Portuguese singer and actress (born 1976)

Ana Lúcia Pereira Moniz (born 9 September 1976) is a Portuguese singer and actress. Moniz represented her country in the Eurovision Song Contest 1996 and has released five music albums to date She has also acted in several television shows, in theatre, and in films, most prominently in the 2003 British ensemble film Love Actually.

==Life and career==

Ana Lúcia Pereira Moniz was born on 9 September 1976 in Lisbon, Portugal. She is the eldest of two daughters of composer, performer, and conductor Carlos Alberto Moniz, and singer and actress Maria do Amparo. She spent the early years of her life on the Azorian island of Terceira, where both her parents were born, but moved with her family to Lisbon after the archipelago was struck by a serious earthquake in 1980. From the age of 5 or 6 (Note: Moniz is quoted as giving both ages.) to 14, she was a pupil at the Accademia Nazionale di Santa Cecilia, until deciding to pursue a career in the visual arts rather than in music.

In 1993–1994, Moniz attended Eden Prairie High School in Minnesota as an AFS Intercultural Programs exchange student, obtaining her high school diploma. Whilst there, she sang in the school choir and performed in a school production of the musical Kiss Me, Kate.

Moniz was still relatively unknown in Portugal when, at the age of 19, she entered the Festival da Canção with the song "O meu coração não tem cor". (Note: Moniz's father had co-written and performed songs in the 1979, 1981, and 1986 festivals. He also co-wrote the song performed by Helena Isabel at the 1980 event.) Unexpectedly, she reached the final on 7 March 1996, winning by a margin of just four points. She went on to represent her country in the 1996 Eurovision Song Contest, (Note: Moniz progressed to the final in Oslo through a secret, audio-only qualifying round, which was held to reduce the number of finalists from 29 to 22 (not including the host nation, Norway).) where she finished sixth out of 23 contestants. As of 2022, Moniz remains Portugal's second most successful participant, after the country won the competition in 2017.

In 1997, Moniz began acting on TV, as the twins Susana/Bárbara in the soap opera A Grande Aposta. Due to her success, she was cast in another soap, Terra Mãe, which was also successful. She didn't have time to finish her degree in design.

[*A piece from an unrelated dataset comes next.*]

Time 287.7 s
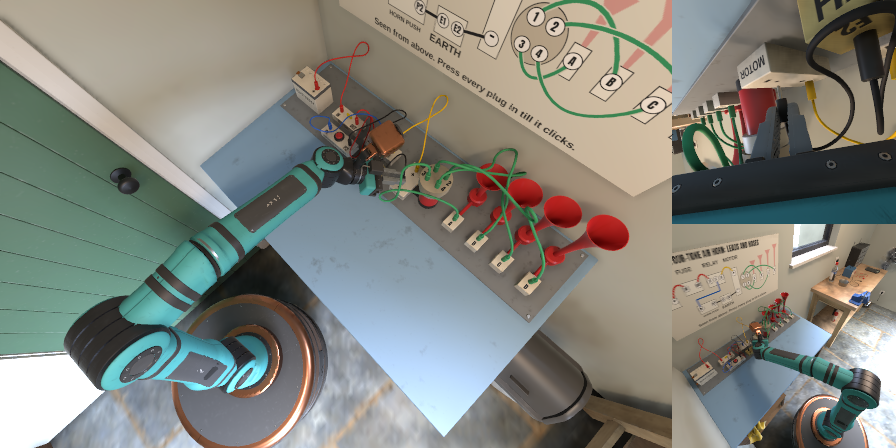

In 1999, Moniz released her first studio album, Magnolia, named after the village near Boston in the United States, where it was recorded. The record includes rhythmic pop songs unlike her Eurovision entry, sung both in Portuguese and English. It reached the top 20 in the Portuguese albums chart and was certified Gold.

Moniz's next album, called 67 as it took this number of days to complete, was released by her record label EMI in April 2002. It was made with her longtime producer, Nuno Bettencourt, and co-produced with multi-instrumentalist Anthony J. Resta.

In 2003, Moniz got her international break when she played the role of Aurélia in the film Love Actually, among a cast that included Colin Firth, Hugh Grant, Alan Rickman, Emma Thompson, Liam Neeson, and Rodrigo Santoro. Her character only speaks Portuguese, while Firth's only speaks English. By the end of the movie, they are in love and engaged.

In 2004, Moniz's daughter with Portuguese musician Donovan Bettencourt, Julia Bettencourt Moniz, was born in the Azores.

Moniz returned to the music scene in 2005, three years after the release of 67, with the album Leva-me p'ra casa ("Take Me Home").

After a six-year gap, Moniz released her fourth album, Fio de Luz (2011). This was followed by Calendário in 2015.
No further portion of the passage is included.